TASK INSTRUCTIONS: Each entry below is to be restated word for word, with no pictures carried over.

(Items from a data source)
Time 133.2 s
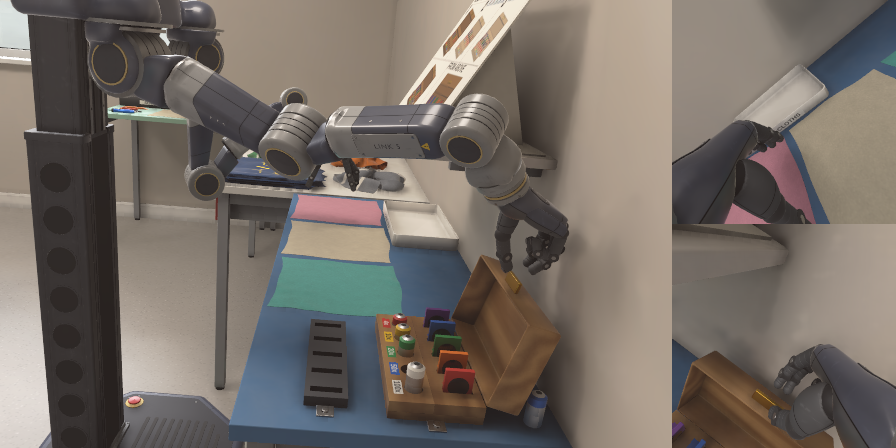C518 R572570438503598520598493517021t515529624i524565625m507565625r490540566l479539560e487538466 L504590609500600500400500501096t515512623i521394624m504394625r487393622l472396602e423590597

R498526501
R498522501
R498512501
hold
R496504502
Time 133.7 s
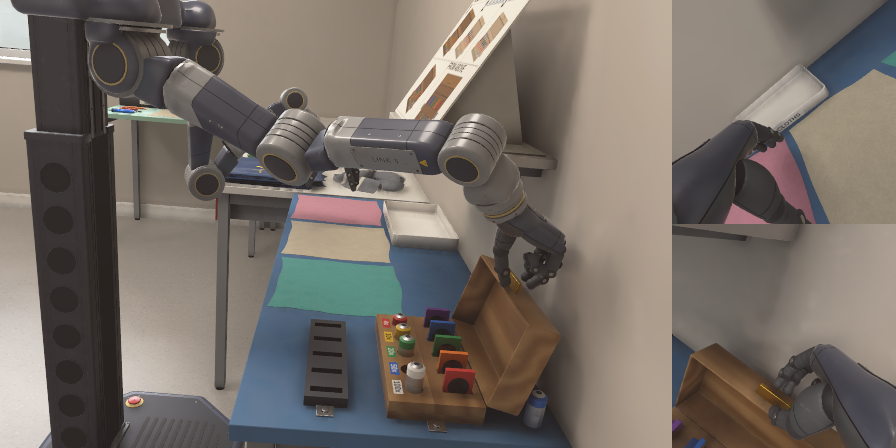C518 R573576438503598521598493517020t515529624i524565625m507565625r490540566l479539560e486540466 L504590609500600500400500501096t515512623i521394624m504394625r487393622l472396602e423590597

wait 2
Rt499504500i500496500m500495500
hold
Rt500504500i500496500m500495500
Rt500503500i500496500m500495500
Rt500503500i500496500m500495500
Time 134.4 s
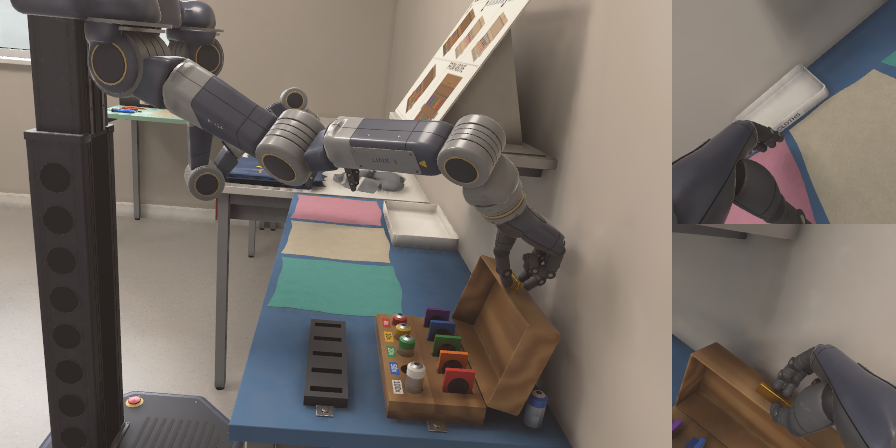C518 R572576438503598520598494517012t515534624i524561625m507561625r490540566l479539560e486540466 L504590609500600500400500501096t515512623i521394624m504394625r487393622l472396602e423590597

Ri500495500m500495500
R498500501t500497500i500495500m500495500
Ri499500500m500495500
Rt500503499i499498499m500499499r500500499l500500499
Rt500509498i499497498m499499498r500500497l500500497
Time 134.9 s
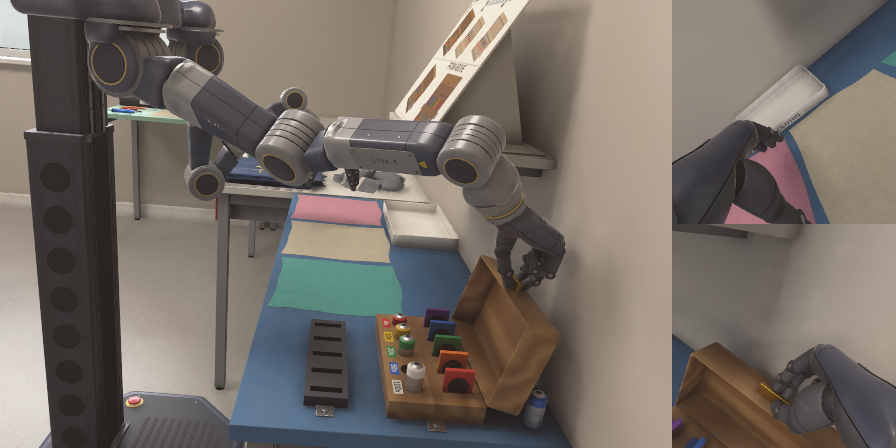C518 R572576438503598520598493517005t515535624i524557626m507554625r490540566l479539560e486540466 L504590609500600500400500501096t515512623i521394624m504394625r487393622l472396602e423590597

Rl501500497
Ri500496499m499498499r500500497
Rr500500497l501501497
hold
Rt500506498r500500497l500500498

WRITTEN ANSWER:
Time 133.2 s
C518 R572570438503598520598493517021t515529624i524565625m507565625r490540566l479539560e487538466 L504590609500600500400500501096t515512623i521394624m504394625r487393622l472396602e423590597

R498526501
R498522501
R498512501
hold
R496504502
Time 133.7 s
C518 R573576438503598521598493517020t515529624i524565625m507565625r490540566l479539560e486540466 L504590609500600500400500501096t515512623i521394624m504394625r487393622l472396602e423590597

wait 2
Rt499504500i500496500m500495500
hold
Rt500504500i500496500m500495500
Rt500503500i500496500m500495500
Rt500503500i500496500m500495500
Time 134.4 s
C518 R572576438503598520598494517012t515534624i524561625m507561625r490540566l479539560e486540466 L504590609500600500400500501096t515512623i521394624m504394625r487393622l472396602e423590597

Ri500495500m500495500
R498500501t500497500i500495500m500495500
Ri499500500m500495500
Rt500503499i499498499m500499499r500500499l500500499
Rt500509498i499497498m499499498r500500497l500500497
Time 134.9 s
C518 R572576438503598520598493517005t515535624i524557626m507554625r490540566l479539560e486540466 L504590609500600500400500501096t515512623i521394624m504394625r487393622l472396602e423590597

Rl501500497
Ri500496499m499498499r500500497
Rr500500497l501501497
hold
Rt500506498r500500497l500500498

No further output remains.